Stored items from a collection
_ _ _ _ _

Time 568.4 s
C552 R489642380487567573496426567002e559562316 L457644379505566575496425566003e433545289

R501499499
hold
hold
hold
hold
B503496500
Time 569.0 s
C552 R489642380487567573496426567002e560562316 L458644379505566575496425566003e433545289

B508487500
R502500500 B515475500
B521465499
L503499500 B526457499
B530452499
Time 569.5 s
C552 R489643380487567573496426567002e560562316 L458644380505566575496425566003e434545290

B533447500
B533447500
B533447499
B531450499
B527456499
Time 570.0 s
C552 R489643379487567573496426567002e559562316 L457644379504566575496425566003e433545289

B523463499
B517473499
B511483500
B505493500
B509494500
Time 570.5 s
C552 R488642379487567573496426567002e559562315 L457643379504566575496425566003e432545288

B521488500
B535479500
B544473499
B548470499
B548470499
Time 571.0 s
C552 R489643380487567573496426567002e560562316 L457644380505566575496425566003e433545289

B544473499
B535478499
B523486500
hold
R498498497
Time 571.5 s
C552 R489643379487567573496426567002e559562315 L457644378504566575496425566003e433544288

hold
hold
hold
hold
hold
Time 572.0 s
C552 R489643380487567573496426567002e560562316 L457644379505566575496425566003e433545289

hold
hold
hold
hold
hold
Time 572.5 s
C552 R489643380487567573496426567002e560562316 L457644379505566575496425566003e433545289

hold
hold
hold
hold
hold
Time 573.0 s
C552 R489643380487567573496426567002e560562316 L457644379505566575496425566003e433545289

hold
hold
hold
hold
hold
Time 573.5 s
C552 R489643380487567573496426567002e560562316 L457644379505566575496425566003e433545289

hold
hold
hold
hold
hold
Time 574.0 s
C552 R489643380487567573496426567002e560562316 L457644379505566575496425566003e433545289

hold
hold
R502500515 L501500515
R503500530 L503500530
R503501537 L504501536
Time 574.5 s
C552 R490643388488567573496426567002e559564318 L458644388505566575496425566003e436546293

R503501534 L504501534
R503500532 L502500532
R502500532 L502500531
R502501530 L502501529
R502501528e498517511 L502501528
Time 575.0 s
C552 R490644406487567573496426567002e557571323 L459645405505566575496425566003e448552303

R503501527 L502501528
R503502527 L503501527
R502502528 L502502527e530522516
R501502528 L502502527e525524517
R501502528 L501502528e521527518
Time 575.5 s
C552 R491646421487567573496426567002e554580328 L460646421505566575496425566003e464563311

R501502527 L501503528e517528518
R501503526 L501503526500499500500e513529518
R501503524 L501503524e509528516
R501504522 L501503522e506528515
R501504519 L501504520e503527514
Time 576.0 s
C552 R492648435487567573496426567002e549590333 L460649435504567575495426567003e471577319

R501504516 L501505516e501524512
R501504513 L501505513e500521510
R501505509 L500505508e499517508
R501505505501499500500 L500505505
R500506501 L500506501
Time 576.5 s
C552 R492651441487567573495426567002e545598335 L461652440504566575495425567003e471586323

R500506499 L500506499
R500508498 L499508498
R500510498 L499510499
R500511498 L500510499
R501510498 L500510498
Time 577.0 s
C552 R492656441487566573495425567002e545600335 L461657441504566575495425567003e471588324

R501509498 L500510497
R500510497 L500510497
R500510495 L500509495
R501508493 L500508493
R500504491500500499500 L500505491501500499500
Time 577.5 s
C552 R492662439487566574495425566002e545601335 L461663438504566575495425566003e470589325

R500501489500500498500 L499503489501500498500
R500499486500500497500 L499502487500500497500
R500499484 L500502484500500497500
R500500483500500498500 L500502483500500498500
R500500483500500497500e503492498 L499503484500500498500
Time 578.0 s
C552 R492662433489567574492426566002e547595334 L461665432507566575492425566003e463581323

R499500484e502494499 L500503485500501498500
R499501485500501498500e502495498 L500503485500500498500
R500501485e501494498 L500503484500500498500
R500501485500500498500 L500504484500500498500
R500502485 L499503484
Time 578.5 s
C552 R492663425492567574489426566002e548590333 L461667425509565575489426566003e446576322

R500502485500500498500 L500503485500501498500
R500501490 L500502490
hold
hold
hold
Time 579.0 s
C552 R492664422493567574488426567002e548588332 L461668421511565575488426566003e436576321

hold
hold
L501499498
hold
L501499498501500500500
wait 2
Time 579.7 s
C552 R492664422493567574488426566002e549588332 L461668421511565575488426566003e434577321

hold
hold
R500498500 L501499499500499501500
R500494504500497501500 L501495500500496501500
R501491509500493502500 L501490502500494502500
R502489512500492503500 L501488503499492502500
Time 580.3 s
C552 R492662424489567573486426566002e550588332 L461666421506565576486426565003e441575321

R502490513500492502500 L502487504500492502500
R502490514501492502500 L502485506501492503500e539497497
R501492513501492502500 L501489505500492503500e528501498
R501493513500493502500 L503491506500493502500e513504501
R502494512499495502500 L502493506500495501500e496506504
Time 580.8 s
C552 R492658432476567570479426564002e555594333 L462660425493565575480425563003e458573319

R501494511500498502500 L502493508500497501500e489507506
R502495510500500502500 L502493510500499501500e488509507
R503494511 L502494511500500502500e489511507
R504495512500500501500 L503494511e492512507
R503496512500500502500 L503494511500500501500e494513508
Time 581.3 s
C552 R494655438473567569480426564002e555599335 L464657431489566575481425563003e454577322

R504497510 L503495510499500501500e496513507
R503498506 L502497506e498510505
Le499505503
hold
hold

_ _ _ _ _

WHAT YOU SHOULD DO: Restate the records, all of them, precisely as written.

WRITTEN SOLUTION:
Time 568.4 s
C552 R489642380487567573496426567002e559562316 L457644379505566575496425566003e433545289

R501499499
hold
hold
hold
hold
B503496500
Time 569.0 s
C552 R489642380487567573496426567002e560562316 L458644379505566575496425566003e433545289

B508487500
R502500500 B515475500
B521465499
L503499500 B526457499
B530452499
Time 569.5 s
C552 R489643380487567573496426567002e560562316 L458644380505566575496425566003e434545290

B533447500
B533447500
B533447499
B531450499
B527456499
Time 570.0 s
C552 R489643379487567573496426567002e559562316 L457644379504566575496425566003e433545289

B523463499
B517473499
B511483500
B505493500
B509494500
Time 570.5 s
C552 R488642379487567573496426567002e559562315 L457643379504566575496425566003e432545288

B521488500
B535479500
B544473499
B548470499
B548470499
Time 571.0 s
C552 R489643380487567573496426567002e560562316 L457644380505566575496425566003e433545289

B544473499
B535478499
B523486500
hold
R498498497
Time 571.5 s
C552 R489643379487567573496426567002e559562315 L457644378504566575496425566003e433544288

hold
hold
hold
hold
hold
Time 572.0 s
C552 R489643380487567573496426567002e560562316 L457644379505566575496425566003e433545289

hold
hold
hold
hold
hold
Time 572.5 s
C552 R489643380487567573496426567002e560562316 L457644379505566575496425566003e433545289

hold
hold
hold
hold
hold
Time 573.0 s
C552 R489643380487567573496426567002e560562316 L457644379505566575496425566003e433545289

hold
hold
hold
hold
hold
Time 573.5 s
C552 R489643380487567573496426567002e560562316 L457644379505566575496425566003e433545289

hold
hold
hold
hold
hold
Time 574.0 s
C552 R489643380487567573496426567002e560562316 L457644379505566575496425566003e433545289

hold
hold
R502500515 L501500515
R503500530 L503500530
R503501537 L504501536
Time 574.5 s
C552 R490643388488567573496426567002e559564318 L458644388505566575496425566003e436546293

R503501534 L504501534
R503500532 L502500532
R502500532 L502500531
R502501530 L502501529
R502501528e498517511 L502501528
Time 575.0 s
C552 R490644406487567573496426567002e557571323 L459645405505566575496425566003e448552303

R503501527 L502501528
R503502527 L503501527
R502502528 L502502527e530522516
R501502528 L502502527e525524517
R501502528 L501502528e521527518
Time 575.5 s
C552 R491646421487567573496426567002e554580328 L460646421505566575496425566003e464563311

R501502527 L501503528e517528518
R501503526 L501503526500499500500e513529518
R501503524 L501503524e509528516
R501504522 L501503522e506528515
R501504519 L501504520e503527514
Time 576.0 s
C552 R492648435487567573496426567002e549590333 L460649435504567575495426567003e471577319

R501504516 L501505516e501524512
R501504513 L501505513e500521510
R501505509 L500505508e499517508
R501505505501499500500 L500505505
R500506501 L500506501
Time 576.5 s
C552 R492651441487567573495426567002e545598335 L461652440504566575495425567003e471586323

R500506499 L500506499
R500508498 L499508498
R500510498 L499510499
R500511498 L500510499
R501510498 L500510498
Time 577.0 s
C552 R492656441487566573495425567002e545600335 L461657441504566575495425567003e471588324

R501509498 L500510497
R500510497 L500510497
R500510495 L500509495
R501508493 L500508493
R500504491500500499500 L500505491501500499500
Time 577.5 s
C552 R492662439487566574495425566002e545601335 L461663438504566575495425566003e470589325

R500501489500500498500 L499503489501500498500
R500499486500500497500 L499502487500500497500
R500499484 L500502484500500497500
R500500483500500498500 L500502483500500498500
R500500483500500497500e503492498 L499503484500500498500
Time 578.0 s
C552 R492662433489567574492426566002e547595334 L461665432507566575492425566003e463581323

R499500484e502494499 L500503485500501498500
R499501485500501498500e502495498 L500503485500500498500
R500501485e501494498 L500503484500500498500
R500501485500500498500 L500504484500500498500
R500502485 L499503484
Time 578.5 s
C552 R492663425492567574489426566002e548590333 L461667425509565575489426566003e446576322

R500502485500500498500 L500503485500501498500
R500501490 L500502490
hold
hold
hold
Time 579.0 s
C552 R492664422493567574488426567002e548588332 L461668421511565575488426566003e436576321

hold
hold
L501499498
hold
L501499498501500500500
wait 2
Time 579.7 s
C552 R492664422493567574488426566002e549588332 L461668421511565575488426566003e434577321

hold
hold
R500498500 L501499499500499501500
R500494504500497501500 L501495500500496501500
R501491509500493502500 L501490502500494502500
R502489512500492503500 L501488503499492502500
Time 580.3 s
C552 R492662424489567573486426566002e550588332 L461666421506565576486426565003e441575321

R502490513500492502500 L502487504500492502500
R502490514501492502500 L502485506501492503500e539497497
R501492513501492502500 L501489505500492503500e528501498
R501493513500493502500 L503491506500493502500e513504501
R502494512499495502500 L502493506500495501500e496506504
Time 580.8 s
C552 R492658432476567570479426564002e555594333 L462660425493565575480425563003e458573319

R501494511500498502500 L502493508500497501500e489507506
R502495510500500502500 L502493510500499501500e488509507
R503494511 L502494511500500502500e489511507
R504495512500500501500 L503494511e492512507
R503496512500500502500 L503494511500500501500e494513508
Time 581.3 s
C552 R494655438473567569480426564002e555599335 L464657431489566575481425563003e454577322

R504497510 L503495510499500501500e496513507
R503498506 L502497506e498510505
Le499505503
hold
hold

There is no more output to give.